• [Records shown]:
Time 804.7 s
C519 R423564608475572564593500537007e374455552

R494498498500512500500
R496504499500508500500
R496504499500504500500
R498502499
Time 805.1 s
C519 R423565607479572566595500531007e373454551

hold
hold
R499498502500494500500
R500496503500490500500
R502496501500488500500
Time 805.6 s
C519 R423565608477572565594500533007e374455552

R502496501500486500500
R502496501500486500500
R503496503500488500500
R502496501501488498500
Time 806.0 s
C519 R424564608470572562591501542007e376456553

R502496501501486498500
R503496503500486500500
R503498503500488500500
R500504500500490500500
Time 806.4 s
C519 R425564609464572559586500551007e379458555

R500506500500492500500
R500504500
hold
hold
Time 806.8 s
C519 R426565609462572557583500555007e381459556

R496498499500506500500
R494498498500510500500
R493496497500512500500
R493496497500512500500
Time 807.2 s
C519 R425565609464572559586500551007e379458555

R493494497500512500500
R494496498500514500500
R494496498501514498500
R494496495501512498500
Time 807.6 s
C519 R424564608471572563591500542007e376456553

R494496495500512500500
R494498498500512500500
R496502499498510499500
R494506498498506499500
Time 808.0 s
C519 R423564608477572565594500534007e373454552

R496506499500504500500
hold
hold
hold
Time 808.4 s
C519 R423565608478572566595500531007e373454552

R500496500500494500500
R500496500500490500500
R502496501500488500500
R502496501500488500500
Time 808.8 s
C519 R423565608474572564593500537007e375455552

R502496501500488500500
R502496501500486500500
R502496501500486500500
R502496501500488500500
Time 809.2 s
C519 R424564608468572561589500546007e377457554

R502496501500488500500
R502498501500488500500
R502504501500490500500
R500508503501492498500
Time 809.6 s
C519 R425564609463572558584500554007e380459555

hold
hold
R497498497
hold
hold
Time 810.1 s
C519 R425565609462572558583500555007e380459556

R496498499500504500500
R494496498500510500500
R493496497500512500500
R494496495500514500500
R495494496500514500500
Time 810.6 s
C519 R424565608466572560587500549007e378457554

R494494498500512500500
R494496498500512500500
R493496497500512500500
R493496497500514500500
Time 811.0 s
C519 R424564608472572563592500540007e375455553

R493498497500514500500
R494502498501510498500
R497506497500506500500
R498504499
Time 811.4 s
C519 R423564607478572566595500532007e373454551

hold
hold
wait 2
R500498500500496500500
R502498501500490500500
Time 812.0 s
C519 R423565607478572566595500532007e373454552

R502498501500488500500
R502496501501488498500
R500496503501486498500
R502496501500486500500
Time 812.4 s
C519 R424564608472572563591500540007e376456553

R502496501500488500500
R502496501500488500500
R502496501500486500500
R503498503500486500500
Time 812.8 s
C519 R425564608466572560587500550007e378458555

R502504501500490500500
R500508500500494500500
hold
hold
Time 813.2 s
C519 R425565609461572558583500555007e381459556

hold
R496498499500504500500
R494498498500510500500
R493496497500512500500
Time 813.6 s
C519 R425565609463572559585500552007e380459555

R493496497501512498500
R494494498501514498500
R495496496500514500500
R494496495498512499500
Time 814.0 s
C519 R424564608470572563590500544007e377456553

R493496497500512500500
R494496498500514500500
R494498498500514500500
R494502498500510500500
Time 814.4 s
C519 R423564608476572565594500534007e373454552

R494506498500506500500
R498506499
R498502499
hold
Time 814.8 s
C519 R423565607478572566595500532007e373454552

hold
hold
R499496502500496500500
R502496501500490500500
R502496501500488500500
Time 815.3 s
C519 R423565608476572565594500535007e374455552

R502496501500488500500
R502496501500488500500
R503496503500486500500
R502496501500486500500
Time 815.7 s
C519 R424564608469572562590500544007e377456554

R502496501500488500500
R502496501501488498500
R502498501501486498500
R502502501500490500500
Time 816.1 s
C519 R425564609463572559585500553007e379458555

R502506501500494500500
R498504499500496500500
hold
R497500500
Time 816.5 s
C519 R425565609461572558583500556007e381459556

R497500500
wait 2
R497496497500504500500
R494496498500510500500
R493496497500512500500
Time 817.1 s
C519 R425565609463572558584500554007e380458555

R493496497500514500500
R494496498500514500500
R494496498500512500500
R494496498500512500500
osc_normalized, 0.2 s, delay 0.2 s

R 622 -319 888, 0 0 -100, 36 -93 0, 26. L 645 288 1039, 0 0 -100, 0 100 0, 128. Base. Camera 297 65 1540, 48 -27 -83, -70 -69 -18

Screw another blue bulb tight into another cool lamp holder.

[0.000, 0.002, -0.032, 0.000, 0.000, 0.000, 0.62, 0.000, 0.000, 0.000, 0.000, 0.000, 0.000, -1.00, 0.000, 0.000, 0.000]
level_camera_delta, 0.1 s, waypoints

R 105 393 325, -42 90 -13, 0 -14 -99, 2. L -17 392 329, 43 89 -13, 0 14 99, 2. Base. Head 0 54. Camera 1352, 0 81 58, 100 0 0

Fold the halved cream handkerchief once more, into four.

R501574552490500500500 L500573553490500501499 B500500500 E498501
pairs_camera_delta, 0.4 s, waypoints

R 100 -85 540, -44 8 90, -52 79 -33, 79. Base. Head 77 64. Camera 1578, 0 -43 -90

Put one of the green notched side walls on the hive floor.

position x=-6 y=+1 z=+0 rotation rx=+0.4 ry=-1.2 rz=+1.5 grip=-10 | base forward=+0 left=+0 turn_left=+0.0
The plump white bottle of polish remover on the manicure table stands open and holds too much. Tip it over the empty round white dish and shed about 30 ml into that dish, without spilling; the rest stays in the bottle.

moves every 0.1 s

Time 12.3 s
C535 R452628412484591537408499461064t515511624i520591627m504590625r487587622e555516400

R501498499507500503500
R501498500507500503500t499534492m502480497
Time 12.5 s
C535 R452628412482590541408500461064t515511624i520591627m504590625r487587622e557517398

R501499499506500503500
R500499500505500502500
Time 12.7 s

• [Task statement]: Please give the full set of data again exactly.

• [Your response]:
Time 804.7 s
C519 R423564608475572564593500537007e374455552

R494498498500512500500
R496504499500508500500
R496504499500504500500
R498502499
Time 805.1 s
C519 R423565607479572566595500531007e373454551

hold
hold
R499498502500494500500
R500496503500490500500
R502496501500488500500
Time 805.6 s
C519 R423565608477572565594500533007e374455552

R502496501500486500500
R502496501500486500500
R503496503500488500500
R502496501501488498500
Time 806.0 s
C519 R424564608470572562591501542007e376456553

R502496501501486498500
R503496503500486500500
R503498503500488500500
R500504500500490500500
Time 806.4 s
C519 R425564609464572559586500551007e379458555

R500506500500492500500
R500504500
hold
hold
Time 806.8 s
C519 R426565609462572557583500555007e381459556

R496498499500506500500
R494498498500510500500
R493496497500512500500
R493496497500512500500
Time 807.2 s
C519 R425565609464572559586500551007e379458555

R493494497500512500500
R494496498500514500500
R494496498501514498500
R494496495501512498500
Time 807.6 s
C519 R424564608471572563591500542007e376456553

R494496495500512500500
R494498498500512500500
R496502499498510499500
R494506498498506499500
Time 808.0 s
C519 R423564608477572565594500534007e373454552

R496506499500504500500
hold
hold
hold
Time 808.4 s
C519 R423565608478572566595500531007e373454552

R500496500500494500500
R500496500500490500500
R502496501500488500500
R502496501500488500500
Time 808.8 s
C519 R423565608474572564593500537007e375455552

R502496501500488500500
R502496501500486500500
R502496501500486500500
R502496501500488500500
Time 809.2 s
C519 R424564608468572561589500546007e377457554

R502496501500488500500
R502498501500488500500
R502504501500490500500
R500508503501492498500
Time 809.6 s
C519 R425564609463572558584500554007e380459555

hold
hold
R497498497
hold
hold
Time 810.1 s
C519 R425565609462572558583500555007e380459556

R496498499500504500500
R494496498500510500500
R493496497500512500500
R494496495500514500500
R495494496500514500500
Time 810.6 s
C519 R424565608466572560587500549007e378457554

R494494498500512500500
R494496498500512500500
R493496497500512500500
R493496497500514500500
Time 811.0 s
C519 R424564608472572563592500540007e375455553

R493498497500514500500
R494502498501510498500
R497506497500506500500
R498504499
Time 811.4 s
C519 R423564607478572566595500532007e373454551

hold
hold
wait 2
R500498500500496500500
R502498501500490500500
Time 812.0 s
C519 R423565607478572566595500532007e373454552

R502498501500488500500
R502496501501488498500
R500496503501486498500
R502496501500486500500
Time 812.4 s
C519 R424564608472572563591500540007e376456553

R502496501500488500500
R502496501500488500500
R502496501500486500500
R503498503500486500500
Time 812.8 s
C519 R425564608466572560587500550007e378458555

R502504501500490500500
R500508500500494500500
hold
hold
Time 813.2 s
C519 R425565609461572558583500555007e381459556

hold
R496498499500504500500
R494498498500510500500
R493496497500512500500
Time 813.6 s
C519 R425565609463572559585500552007e380459555

R493496497501512498500
R494494498501514498500
R495496496500514500500
R494496495498512499500
Time 814.0 s
C519 R424564608470572563590500544007e377456553

R493496497500512500500
R494496498500514500500
R494498498500514500500
R494502498500510500500
Time 814.4 s
C519 R423564608476572565594500534007e373454552

R494506498500506500500
R498506499
R498502499
hold
Time 814.8 s
C519 R423565607478572566595500532007e373454552

hold
hold
R499496502500496500500
R502496501500490500500
R502496501500488500500
Time 815.3 s
C519 R423565608476572565594500535007e374455552

R502496501500488500500
R502496501500488500500
R503496503500486500500
R502496501500486500500
Time 815.7 s
C519 R424564608469572562590500544007e377456554

R502496501500488500500
R502496501501488498500
R502498501501486498500
R502502501500490500500
Time 816.1 s
C519 R425564609463572559585500553007e379458555

R502506501500494500500
R498504499500496500500
hold
R497500500
Time 816.5 s
C519 R425565609461572558583500556007e381459556

R497500500
wait 2
R497496497500504500500
R494496498500510500500
R493496497500512500500
Time 817.1 s
C519 R425565609463572558584500554007e380458555

R493496497500514500500
R494496498500514500500
R494496498500512500500
R494496498500512500500
osc_normalized, 0.2 s, delay 0.2 s

R 622 -319 888, 0 0 -100, 36 -93 0, 26. L 645 288 1039, 0 0 -100, 0 100 0, 128. Base. Camera 297 65 1540, 48 -27 -83, -70 -69 -18

Screw another blue bulb tight into another cool lamp holder.

[0.000, 0.002, -0.032, 0.000, 0.000, 0.000, 0.62, 0.000, 0.000, 0.000, 0.000, 0.000, 0.000, -1.00, 0.000, 0.000, 0.000]
level_camera_delta, 0.1 s, waypoints

R 105 393 325, -42 90 -13, 0 -14 -99, 2. L -17 392 329, 43 89 -13, 0 14 99, 2. Base. Head 0 54. Camera 1352, 0 81 58, 100 0 0

Fold the halved cream handkerchief once more, into four.

R501574552490500500500 L500573553490500501499 B500500500 E498501
pairs_camera_delta, 0.4 s, waypoints

R 100 -85 540, -44 8 90, -52 79 -33, 79. Base. Head 77 64. Camera 1578, 0 -43 -90

Put one of the green notched side walls on the hive floor.

position x=-6 y=+1 z=+0 rotation rx=+0.4 ry=-1.2 rz=+1.5 grip=-10 | base forward=+0 left=+0 turn_left=+0.0
The plump white bottle of polish remover on the manicure table stands open and holds too much. Tip it over the empty round white dish and shed about 30 ml into that dish, without spilling; the rest stays in the bottle.

moves every 0.1 s

Time 12.3 s
C535 R452628412484591537408499461064t515511624i520591627m504590625r487587622e555516400

R501498499507500503500
R501498500507500503500t499534492m502480497
Time 12.5 s
C535 R452628412482590541408500461064t515511624i520591627m504590625r487587622e557517398

R501499499506500503500
R500499500505500502500
Time 12.7 s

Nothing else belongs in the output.